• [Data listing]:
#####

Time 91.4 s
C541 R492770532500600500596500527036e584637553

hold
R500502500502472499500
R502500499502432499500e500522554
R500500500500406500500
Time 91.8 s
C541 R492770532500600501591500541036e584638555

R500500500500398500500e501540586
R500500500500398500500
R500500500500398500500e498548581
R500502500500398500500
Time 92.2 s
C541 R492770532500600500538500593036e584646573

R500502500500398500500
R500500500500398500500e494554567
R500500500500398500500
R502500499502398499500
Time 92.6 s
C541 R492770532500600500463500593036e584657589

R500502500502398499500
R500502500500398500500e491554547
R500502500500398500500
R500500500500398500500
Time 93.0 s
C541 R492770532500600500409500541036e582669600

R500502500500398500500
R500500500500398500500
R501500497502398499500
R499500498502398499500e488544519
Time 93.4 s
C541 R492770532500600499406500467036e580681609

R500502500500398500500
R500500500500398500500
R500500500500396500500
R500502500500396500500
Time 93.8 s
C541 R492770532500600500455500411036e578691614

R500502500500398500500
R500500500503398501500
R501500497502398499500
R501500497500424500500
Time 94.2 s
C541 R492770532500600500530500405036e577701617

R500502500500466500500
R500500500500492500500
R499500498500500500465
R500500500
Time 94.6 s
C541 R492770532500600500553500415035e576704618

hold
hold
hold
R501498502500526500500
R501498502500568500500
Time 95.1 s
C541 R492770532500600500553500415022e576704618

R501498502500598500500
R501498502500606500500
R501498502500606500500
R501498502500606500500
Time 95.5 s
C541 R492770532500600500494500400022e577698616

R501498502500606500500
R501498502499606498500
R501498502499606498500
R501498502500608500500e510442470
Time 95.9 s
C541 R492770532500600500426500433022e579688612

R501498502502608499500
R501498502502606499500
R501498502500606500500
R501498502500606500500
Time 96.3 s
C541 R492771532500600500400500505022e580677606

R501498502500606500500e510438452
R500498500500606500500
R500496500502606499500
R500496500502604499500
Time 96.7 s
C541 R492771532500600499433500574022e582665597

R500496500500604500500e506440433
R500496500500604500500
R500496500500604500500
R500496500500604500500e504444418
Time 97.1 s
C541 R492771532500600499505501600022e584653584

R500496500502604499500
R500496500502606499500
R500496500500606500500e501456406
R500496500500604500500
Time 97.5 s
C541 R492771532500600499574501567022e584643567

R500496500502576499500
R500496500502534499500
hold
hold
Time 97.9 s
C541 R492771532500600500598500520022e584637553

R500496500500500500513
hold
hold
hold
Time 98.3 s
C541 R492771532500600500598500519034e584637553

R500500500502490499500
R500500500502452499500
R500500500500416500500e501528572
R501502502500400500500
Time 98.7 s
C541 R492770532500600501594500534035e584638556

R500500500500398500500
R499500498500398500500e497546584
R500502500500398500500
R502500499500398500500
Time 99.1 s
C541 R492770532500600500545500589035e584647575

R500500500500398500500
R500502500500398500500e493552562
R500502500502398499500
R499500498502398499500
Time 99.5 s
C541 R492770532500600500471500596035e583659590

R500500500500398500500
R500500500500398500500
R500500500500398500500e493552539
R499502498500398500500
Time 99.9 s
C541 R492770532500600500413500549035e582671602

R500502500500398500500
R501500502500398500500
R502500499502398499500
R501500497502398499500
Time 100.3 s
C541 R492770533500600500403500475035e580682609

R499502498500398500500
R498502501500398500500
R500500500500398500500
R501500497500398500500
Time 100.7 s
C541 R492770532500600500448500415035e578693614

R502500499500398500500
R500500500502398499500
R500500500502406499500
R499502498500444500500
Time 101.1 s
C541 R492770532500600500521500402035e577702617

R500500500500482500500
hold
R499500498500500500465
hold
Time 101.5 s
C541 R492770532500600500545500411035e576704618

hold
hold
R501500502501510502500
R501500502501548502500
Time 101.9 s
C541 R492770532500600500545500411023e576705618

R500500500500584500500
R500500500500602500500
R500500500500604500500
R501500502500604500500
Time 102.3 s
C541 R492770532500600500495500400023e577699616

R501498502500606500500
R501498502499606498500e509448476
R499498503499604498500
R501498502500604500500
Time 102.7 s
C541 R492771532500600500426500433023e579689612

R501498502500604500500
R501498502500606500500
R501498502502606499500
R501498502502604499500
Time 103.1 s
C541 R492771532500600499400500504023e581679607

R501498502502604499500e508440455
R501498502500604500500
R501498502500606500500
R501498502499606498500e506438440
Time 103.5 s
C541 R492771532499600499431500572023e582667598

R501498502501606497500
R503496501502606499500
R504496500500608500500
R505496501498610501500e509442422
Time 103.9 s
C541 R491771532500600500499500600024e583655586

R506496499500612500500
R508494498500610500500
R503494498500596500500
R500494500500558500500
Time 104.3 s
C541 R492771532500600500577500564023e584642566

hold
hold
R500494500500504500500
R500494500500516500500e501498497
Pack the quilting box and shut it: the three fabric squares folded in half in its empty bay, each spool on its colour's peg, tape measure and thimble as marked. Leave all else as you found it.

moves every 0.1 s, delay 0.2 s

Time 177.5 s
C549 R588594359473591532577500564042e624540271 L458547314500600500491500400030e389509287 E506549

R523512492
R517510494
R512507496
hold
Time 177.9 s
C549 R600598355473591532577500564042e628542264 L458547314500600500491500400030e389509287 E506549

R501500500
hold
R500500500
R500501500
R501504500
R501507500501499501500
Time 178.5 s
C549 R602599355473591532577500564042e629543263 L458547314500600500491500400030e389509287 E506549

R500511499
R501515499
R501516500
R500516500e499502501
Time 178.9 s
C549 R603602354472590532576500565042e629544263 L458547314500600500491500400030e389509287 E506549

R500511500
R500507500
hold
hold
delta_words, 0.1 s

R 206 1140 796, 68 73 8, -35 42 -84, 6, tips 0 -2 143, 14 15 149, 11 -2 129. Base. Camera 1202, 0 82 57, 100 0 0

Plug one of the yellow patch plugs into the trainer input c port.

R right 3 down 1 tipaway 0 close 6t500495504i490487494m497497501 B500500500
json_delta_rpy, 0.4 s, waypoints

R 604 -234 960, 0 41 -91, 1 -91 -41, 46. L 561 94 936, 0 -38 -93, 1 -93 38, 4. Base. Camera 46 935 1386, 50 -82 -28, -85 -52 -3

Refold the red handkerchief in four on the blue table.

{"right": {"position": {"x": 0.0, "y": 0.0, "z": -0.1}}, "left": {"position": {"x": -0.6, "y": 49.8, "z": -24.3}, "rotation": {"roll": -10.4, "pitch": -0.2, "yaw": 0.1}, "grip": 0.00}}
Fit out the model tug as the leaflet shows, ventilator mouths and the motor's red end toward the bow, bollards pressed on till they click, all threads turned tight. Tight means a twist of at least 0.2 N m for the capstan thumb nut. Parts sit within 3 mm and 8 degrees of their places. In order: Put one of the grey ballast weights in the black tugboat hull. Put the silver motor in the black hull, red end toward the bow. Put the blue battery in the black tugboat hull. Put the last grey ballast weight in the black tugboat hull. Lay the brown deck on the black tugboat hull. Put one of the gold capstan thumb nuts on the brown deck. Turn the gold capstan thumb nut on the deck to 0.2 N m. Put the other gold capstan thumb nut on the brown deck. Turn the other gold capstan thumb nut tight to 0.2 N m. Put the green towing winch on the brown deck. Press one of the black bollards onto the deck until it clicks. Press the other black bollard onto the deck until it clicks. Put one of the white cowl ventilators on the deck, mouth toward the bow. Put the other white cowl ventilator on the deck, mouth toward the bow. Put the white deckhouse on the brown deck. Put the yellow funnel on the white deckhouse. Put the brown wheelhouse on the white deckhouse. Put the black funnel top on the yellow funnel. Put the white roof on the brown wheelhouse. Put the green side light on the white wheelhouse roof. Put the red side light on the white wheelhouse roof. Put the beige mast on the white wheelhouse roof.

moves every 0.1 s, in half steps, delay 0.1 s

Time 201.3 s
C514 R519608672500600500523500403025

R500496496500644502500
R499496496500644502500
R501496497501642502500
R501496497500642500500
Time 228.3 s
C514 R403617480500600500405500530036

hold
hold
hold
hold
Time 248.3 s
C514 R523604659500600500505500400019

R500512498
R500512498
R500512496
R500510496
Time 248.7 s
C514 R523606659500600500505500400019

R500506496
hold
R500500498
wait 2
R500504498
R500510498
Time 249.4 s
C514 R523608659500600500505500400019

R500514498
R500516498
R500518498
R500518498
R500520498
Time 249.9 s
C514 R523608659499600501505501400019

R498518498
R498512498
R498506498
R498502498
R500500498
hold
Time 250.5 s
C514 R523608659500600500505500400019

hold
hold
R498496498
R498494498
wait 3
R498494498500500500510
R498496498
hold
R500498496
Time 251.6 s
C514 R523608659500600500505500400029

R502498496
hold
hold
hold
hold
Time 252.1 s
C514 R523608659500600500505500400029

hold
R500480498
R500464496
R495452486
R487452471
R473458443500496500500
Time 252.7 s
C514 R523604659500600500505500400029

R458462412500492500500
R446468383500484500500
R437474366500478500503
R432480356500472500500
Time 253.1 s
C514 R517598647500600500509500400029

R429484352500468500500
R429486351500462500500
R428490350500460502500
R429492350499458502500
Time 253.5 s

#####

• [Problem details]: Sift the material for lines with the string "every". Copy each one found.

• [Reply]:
moves every 0.1 s, delay 0.2 s
moves every 0.1 s, in half steps, delay 0.1 s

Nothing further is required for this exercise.